Learn how orchids reproduce in the wild and how you can successfully propagate your orchid indoors.
When you’ve mastered orchid care and you want to add another orchid to your home garden, you have two options. You can either take a trip to your local nursery and buy another orchid plant, or you can propagate the orchid you already have.
Propagating some houseplants is super simple. With a spider plant or a Christmas cactus, you can multiply your plant in just a few minutes. All it takes is one small snip to remove a plantlet from the mother and a jar of water to encourage the new clipping to grow its own roots.
But propagating an epiphytic plant, like an orchid, is a bit more involved. And once you’ve successfully propagated your orchid, you can consider yourself a true orchid grower pro.
There are countless reasons to propagate your own orchid. It’s cost-effective since you don’t have to buy a whole new plant, it’s challenging so you can add to your gardener skill set, and it’s fun since it’s a job you can do with your family or friends. When you’re done, you’ll be incredibly proud of your new little plant. It’ll naturally brighten up your home or it’ll make a thoughtful gift.
Below, we’ll take a look at how orchids grow, how orchids reproduce in the wild, and how you can propagate your plant at home to grow your own collection.
How do orchids grow in the wild?
In terms of growth, orchids come in two varieties. Some orchid species are monopodial, while others are sympodial. Let’s take a look at the difference; this will come in handy when you propagate your own orchid at home.
The term “monopodial” means single foot. Monopodial orchids have a primary stem, leaves, and flowers that grow up from a single ball of roots. Monopodial orchids do not contain water reservoirs (known as pseudobulbs), and they usually bend into the classic orchid arch when they’re in bloom since the weight of full flowers causes the stem to droop.
Phalaenopsis, vanda, and Angraecum are popular examples of monopodial orchids.
Rather than grow from one vertical stem, sympodial orchids grow from a rhizome, a stem that is more or less horizontal. From the rhizome, the orchid grows both roots and pseudobulbs. Sympodial orchids can draw water from their pseudobulbs in drought conditions, so they don’t have to be watered as frequently as monopodial orchids.
Cattleya, oncidium, dendrobium, and cymbidium are popular examples of sympodial orchids.
How do orchids reproduce in the wild?
In their natural habitats, both monopodial and sympodial orchids reproduce just like other plants: they’re pollinated by insects and they naturally disperse seeds.
Undoubtedly, orchid blooms are ornate and fascinating; but an orchid’s flowers aren’t simply decorative. In fact, they serve a very specialized purpose.

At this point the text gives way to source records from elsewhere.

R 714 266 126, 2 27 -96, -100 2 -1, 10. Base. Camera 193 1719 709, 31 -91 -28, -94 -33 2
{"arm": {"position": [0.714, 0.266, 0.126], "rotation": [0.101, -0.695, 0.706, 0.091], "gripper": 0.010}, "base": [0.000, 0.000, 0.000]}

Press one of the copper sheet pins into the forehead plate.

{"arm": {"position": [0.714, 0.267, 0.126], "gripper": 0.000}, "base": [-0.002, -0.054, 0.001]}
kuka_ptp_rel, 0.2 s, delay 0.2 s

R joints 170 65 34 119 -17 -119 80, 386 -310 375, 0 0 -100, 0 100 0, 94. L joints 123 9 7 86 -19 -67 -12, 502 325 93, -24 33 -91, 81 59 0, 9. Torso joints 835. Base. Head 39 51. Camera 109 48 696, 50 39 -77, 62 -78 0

In the wild, orchids have a unique relationship with bees, moths, and other insects. Typically, orchids develop their intricate blooms in the shape of the insect they hope to attract. When an insect mistakes the orchid for a mate, it visits the flower, picks up the orchid’s pollen, and flies away when it realizes it was mistaken. One insect can visit hundreds of plants per day, inadvertently pollinating orchids while it flies from flower to flower.

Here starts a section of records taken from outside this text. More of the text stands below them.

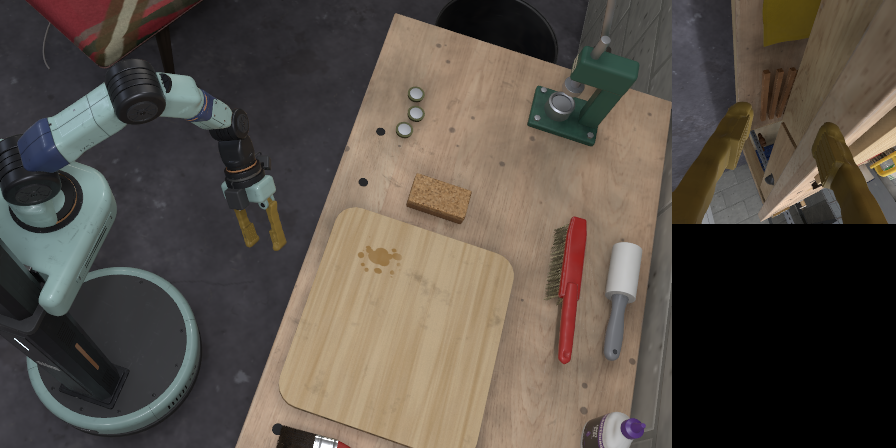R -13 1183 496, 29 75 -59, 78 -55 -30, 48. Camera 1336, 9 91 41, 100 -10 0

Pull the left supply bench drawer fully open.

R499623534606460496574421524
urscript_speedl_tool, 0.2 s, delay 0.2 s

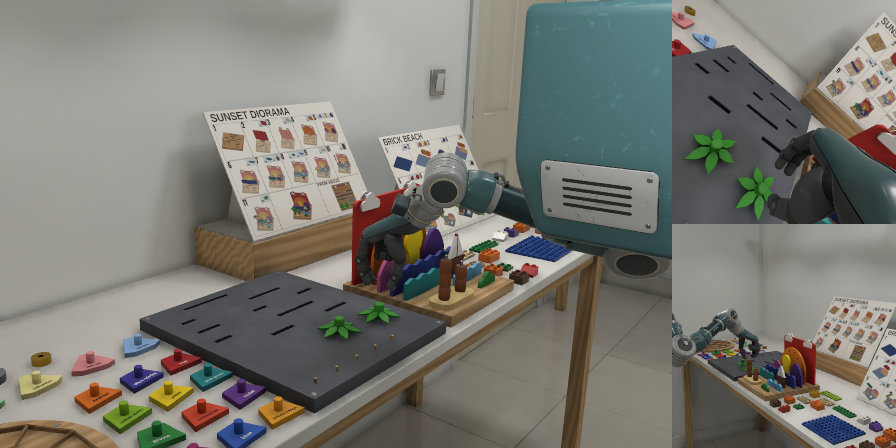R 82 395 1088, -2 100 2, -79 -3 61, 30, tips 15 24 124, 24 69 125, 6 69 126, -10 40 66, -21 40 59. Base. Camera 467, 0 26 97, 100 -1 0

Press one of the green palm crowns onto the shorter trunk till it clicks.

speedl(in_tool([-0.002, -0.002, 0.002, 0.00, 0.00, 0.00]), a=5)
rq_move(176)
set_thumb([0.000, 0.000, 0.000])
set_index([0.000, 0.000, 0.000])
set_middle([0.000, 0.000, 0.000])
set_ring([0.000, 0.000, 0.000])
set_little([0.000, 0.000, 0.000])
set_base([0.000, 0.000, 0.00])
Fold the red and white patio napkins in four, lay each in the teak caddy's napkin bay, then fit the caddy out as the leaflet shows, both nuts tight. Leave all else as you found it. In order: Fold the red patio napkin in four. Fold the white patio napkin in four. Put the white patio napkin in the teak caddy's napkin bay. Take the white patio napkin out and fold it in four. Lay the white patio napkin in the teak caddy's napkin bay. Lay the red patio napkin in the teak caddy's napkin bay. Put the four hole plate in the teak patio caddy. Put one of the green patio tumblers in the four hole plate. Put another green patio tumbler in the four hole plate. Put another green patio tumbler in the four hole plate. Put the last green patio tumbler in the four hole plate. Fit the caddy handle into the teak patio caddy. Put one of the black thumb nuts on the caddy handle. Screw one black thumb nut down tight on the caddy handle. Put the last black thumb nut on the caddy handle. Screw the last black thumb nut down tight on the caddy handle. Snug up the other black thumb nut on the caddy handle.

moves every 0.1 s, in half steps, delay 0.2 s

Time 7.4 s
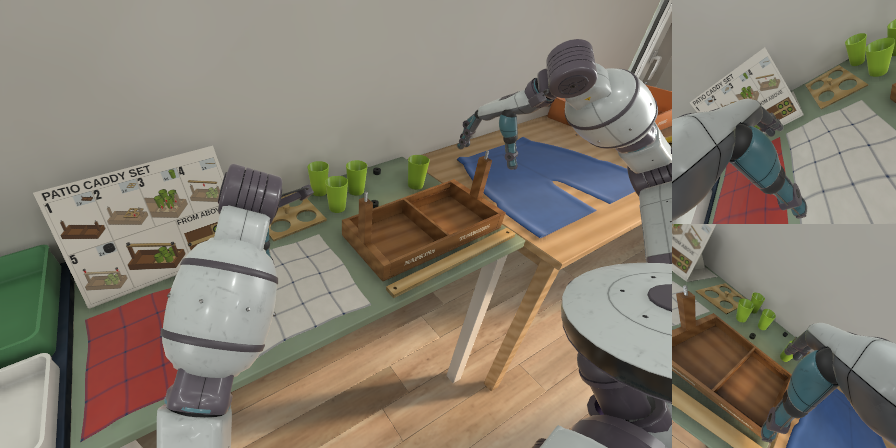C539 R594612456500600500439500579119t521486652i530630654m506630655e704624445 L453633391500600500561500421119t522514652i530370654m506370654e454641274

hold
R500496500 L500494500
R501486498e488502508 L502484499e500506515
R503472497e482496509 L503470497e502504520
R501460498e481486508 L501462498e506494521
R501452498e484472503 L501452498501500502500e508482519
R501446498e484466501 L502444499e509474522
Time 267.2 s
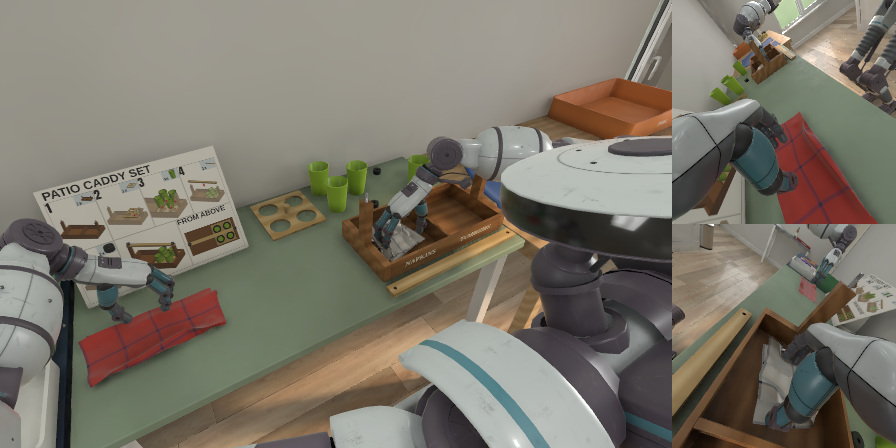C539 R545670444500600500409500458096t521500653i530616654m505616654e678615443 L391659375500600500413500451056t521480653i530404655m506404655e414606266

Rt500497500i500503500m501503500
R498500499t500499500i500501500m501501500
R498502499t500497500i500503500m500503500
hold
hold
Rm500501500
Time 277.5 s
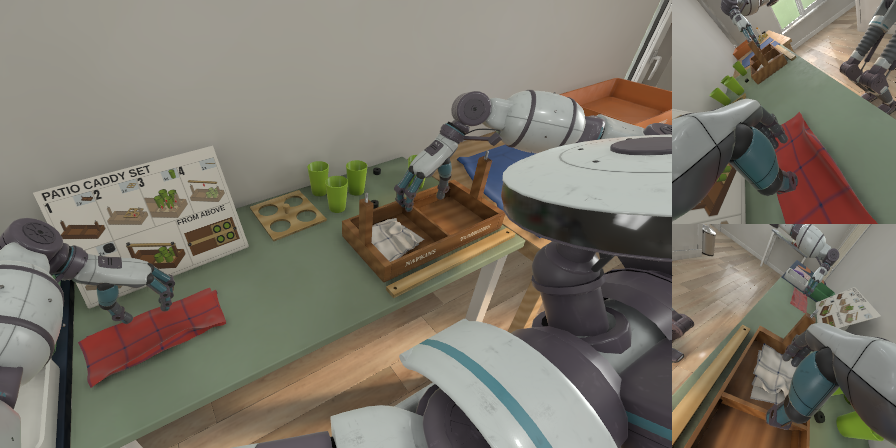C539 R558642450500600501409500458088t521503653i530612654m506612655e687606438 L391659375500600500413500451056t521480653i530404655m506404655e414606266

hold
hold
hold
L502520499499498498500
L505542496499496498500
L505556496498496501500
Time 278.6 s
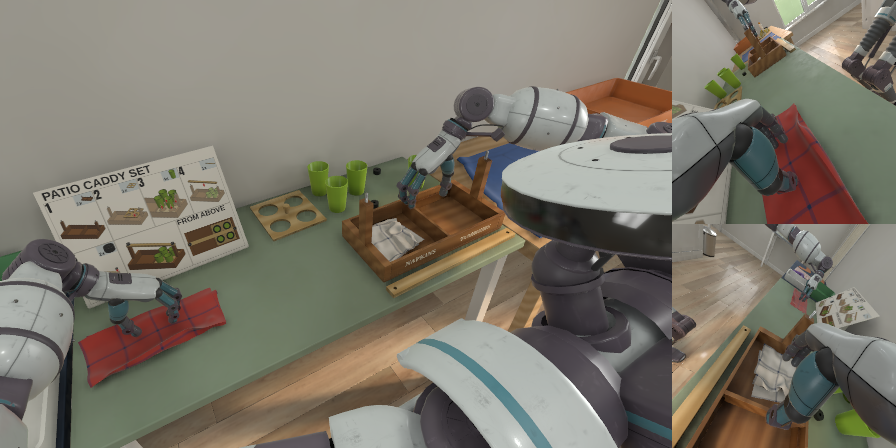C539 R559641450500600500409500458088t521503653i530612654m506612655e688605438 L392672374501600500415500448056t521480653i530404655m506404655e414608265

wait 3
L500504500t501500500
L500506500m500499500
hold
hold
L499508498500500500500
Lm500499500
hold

Like other plants, orchids disperse their seeds so they can grow prolifically without getting too crowded in one place. Orchids have very small, light-weight seeds, which makes them ideal for traveling in the wind or attaching to animals who carry them to other areas. When the small seeds find a favorable growing medium, they sprout roots.
Seed dispersal is integral to keeping the species alive since too many plants growing in one place would easily lead to nutrient deficiencies in the ecosystem and in the orchids themselves.
How can I propagate my orchid at home?
Learning how orchids reproduce in the wild provides good foundational knowledge for propagating your orchids at home, though the process is a bit different.
Since you likely don’t want to spend time pollinating your orchids by hand, and you probably don’t want to wait for your orchid to disperse its own seeds, you can propagate your orchid in one of three main ways: by dividing it along its rhizome, cutting a stem and replanting it, or repotting a baby plantlet that has sprouted at the base of your orchid.
Let’s dive deeper and cover these propagation techniques in more detail.
If you’re hoping to propagate a sympodial orchid, it’s easiest to divide the plant along its rhizome. For best results, sever the rhizome while the plant is still in its pot so you don’t disturb the roots. When new growth is established, the plants can be separated into two distinct pots.
Both monopodial and sympodial orchids lend themselves to stem cutting. Canes and flower stems can be cut with a pair of sterile, sharp shears and placed in a pot of sphagnum moss or orchid potting mix to callus over and grow new plantlets. Once you’ve cut the stem and placed the cutting in moss, wrap the pot in a transparent plastic bag and place it in a warm spot with bright light. In three to four months, your cutting may show new growth, especially from nodes along the stem.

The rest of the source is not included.